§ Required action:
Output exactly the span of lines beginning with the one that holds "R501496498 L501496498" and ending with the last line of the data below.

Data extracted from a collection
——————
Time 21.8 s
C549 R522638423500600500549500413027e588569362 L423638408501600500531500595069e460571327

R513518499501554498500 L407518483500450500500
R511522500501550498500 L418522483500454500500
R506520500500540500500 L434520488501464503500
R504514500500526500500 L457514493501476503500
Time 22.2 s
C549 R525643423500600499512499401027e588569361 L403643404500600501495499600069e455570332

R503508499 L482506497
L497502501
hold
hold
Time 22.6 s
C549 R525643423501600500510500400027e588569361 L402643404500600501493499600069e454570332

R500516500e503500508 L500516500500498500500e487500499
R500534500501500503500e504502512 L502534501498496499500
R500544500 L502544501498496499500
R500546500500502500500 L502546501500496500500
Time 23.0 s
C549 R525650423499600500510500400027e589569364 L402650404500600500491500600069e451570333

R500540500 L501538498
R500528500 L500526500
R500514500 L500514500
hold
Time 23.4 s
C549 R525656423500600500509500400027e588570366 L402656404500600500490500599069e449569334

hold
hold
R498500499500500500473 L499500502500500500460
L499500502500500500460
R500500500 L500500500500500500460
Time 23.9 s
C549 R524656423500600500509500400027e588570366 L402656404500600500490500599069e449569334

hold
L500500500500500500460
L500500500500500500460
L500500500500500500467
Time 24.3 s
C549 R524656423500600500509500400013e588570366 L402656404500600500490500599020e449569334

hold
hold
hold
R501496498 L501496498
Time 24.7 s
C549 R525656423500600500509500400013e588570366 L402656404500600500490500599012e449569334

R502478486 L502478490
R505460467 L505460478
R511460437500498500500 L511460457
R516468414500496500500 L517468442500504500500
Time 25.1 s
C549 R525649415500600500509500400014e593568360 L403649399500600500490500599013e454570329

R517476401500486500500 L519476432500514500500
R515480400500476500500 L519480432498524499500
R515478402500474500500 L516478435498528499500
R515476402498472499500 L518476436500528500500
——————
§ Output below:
R501496498 L501496498
Time 24.7 s
C549 R525656423500600500509500400013e588570366 L402656404500600500490500599012e449569334

R502478486 L502478490
R505460467 L505460478
R511460437500498500500 L511460457
R516468414500496500500 L517468442500504500500
Time 25.1 s
C549 R525649415500600500509500400014e593568360 L403649399500600500490500599013e454570329

R517476401500486500500 L519476432500514500500
R515480400500476500500 L519480432498524499500
R515478402500474500500 L516478435498528499500
R515476402498472499500 L518476436500528500500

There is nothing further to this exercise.